Es mag ein Zug des sich gerne selbstzerfleischenden Protestanitsmus der Schweiz sein - der im übrigen seit 1868 gänzlich einer geschriebenen Konfessionsschrift misstraut -, dass das Calvin-Jahr in der SchweizerischenÖffentlichkeit bis anhin kaum Beachtung gefunden hat. Es sind die zugewanderten Geistes-Gastarbeiter, die sich des Erbes des wohl wirkungsmächtigsten "Eidgenossen" annehmen. Oder aber es handelt sich um Schweizer Katholiken, die mit patriotischer Inbrunst und barocker Sprachfreude die Bedeutung des von ihrer Kirche "verketzerten" Miteidgenossen feiern.
Zwei Texte möchte ich den hier vorbeirauschenden Bloggonauten sehr ans Herz legen. Zum einen die in der "Frankfurter Allgemeinen Zeitung" erstmals veröffentlichte Polemik des in Berlin weilenden Einsiedler Klosterschülers Thomas Hürlimann: "Herr Steinbrück, Sie haben Mundgeruch". Hier wird Calvin zwar nur in einem Nebensatz erwähnt, aber als effiziente Brücke zwischen Hirten-Mentalität und Genfer Weltgeltung treffend gewürdigt.
Zum andern das wahrhaft beeindruckende "Interview", das der Egon-Kisch-Preisträger, Erwin Koch, im heutigen "Magazin" des Sonntagsblick zusammengestellt hat. Es ist eine subtil didaktisierte, anschauliche Würdigung des grossen "Eidgenossen". Leider kann ich auf das Meisterwerk nicht linken, empfehle es aber allen (allenfalls beim Verlag nachbestellen) die eine leichtfassliche, sprachlich herausragende und historisch gründliche Würdigung des grossen Genfers suchen. Wer sich nun wudert, warum eine solche publizistische Perle, nicht im "Magazin" des Hauses Tamedia erscheint, der sei auf diese kleine "Personalie" verwiesen, und den saloppen Umgang, den man nun dort mit dem grossen Genfer "Gotteskrieger" pflegt.

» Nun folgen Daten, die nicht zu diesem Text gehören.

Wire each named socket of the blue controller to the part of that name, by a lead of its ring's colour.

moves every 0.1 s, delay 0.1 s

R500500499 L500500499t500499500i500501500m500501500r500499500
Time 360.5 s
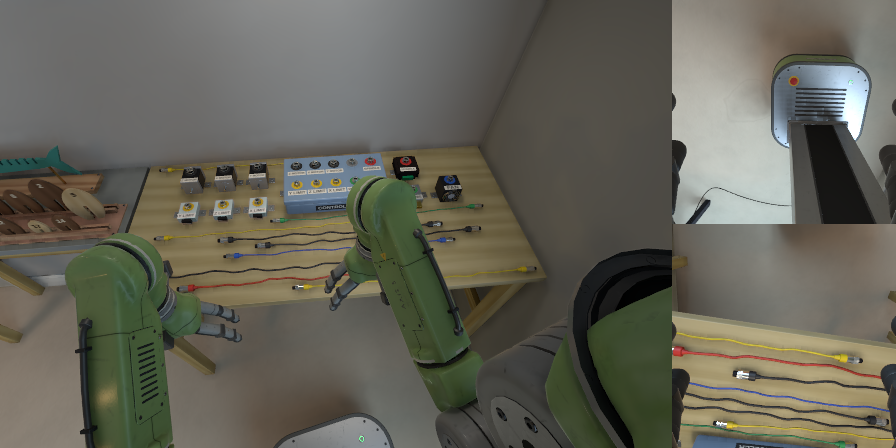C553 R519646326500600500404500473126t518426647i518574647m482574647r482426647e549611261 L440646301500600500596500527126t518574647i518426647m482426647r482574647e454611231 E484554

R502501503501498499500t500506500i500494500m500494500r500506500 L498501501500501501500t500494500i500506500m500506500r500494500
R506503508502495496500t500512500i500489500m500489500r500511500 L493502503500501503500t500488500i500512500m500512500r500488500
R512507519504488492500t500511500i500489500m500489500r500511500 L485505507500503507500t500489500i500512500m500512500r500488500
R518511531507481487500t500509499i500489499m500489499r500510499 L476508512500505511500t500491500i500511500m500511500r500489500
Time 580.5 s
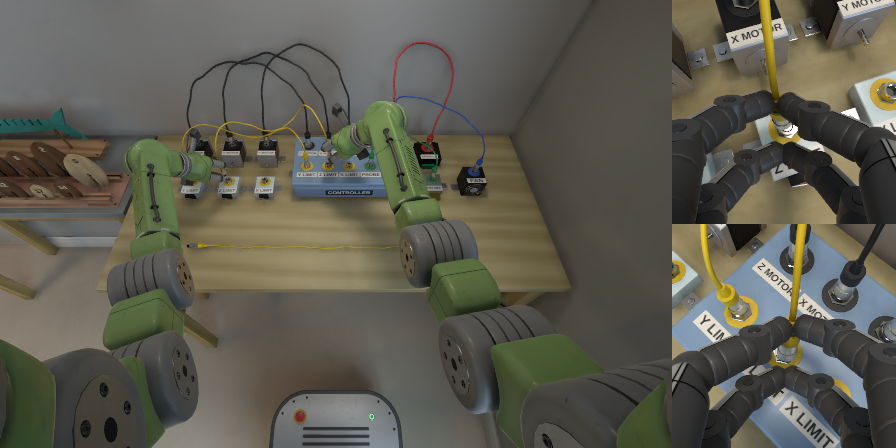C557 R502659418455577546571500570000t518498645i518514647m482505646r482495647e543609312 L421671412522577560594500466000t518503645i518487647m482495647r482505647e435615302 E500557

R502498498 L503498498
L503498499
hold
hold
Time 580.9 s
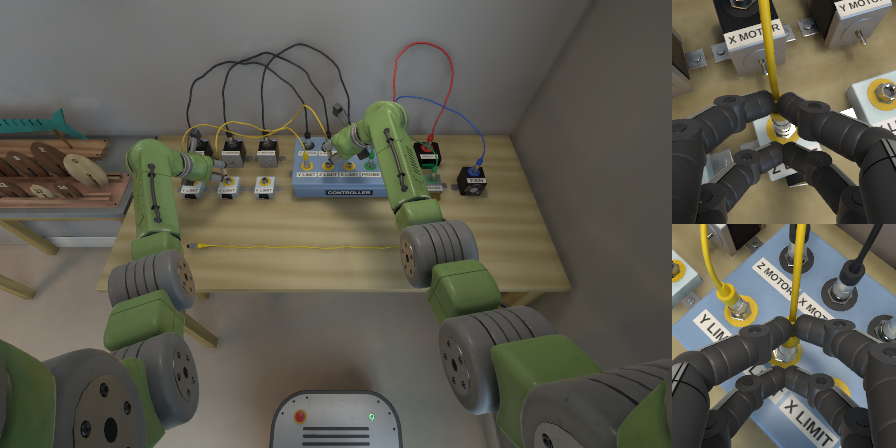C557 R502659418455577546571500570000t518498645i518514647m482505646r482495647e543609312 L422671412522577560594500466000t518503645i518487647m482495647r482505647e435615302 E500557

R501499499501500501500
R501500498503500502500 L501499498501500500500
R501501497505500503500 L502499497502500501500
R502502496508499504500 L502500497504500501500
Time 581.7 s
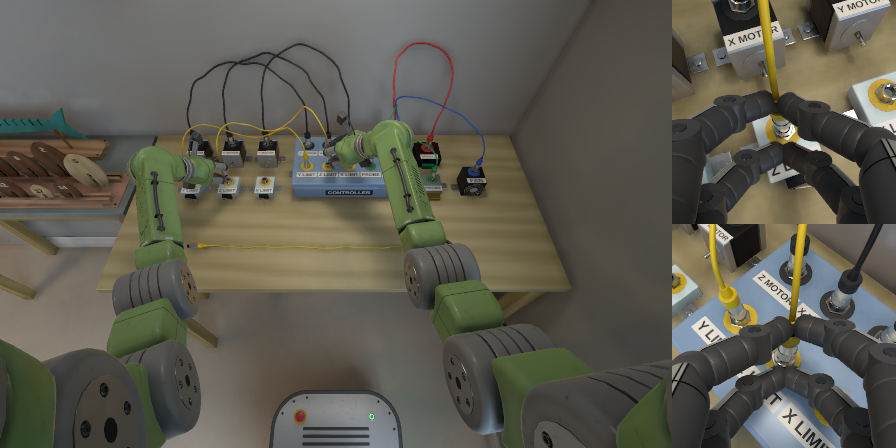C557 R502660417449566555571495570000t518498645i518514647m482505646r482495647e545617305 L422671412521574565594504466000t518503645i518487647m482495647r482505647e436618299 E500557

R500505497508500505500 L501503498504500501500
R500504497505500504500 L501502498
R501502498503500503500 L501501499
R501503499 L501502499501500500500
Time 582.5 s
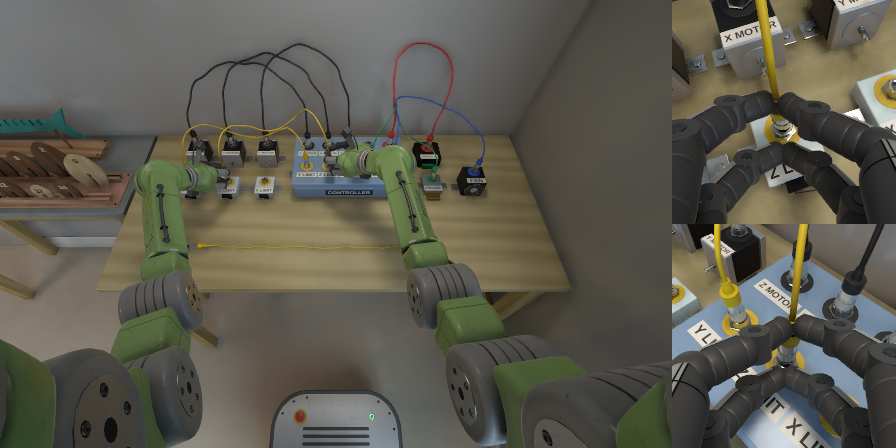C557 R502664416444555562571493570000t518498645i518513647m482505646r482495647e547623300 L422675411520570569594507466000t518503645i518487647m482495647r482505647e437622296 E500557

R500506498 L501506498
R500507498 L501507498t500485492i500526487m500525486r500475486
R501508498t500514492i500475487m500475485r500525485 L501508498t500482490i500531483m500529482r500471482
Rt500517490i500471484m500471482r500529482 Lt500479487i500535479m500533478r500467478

Der jetzige Chefredaktor, Finn Canonica, ein bekennender Katholik ("was ich mag: (...) Loyalität, die Beichte, die Messe, meine Frau, meine Töchter Emily&Miel") mit Hang zur Thematisierung von katholischem Life-Style und Äusserlichkeiten, mag in seinem Blatt weniger die "kritische Reflexion" sondern sieht sich eher als Wortführer , Chef und Beichtvater einer neuen urban-hedonistischen Bürgerlichkeit beliefert von Rudeljournalisten von Martin Kalls Gnaden.
Allerdings ist er von Selbstzweifeln nicht ganz frei. So fragt er die St.Galler Kommunikationstheoretikerin Miriam Meckel (im "Tages-Anzeiger" zur Karikatur-Kolumnistin geadelt), ob es nicht gemein sei, dass seinem Kolumnisten, Daniel Binswanger, ob seiner Ganzkörperfoto "Eitelkeit" vorgeworfen werde.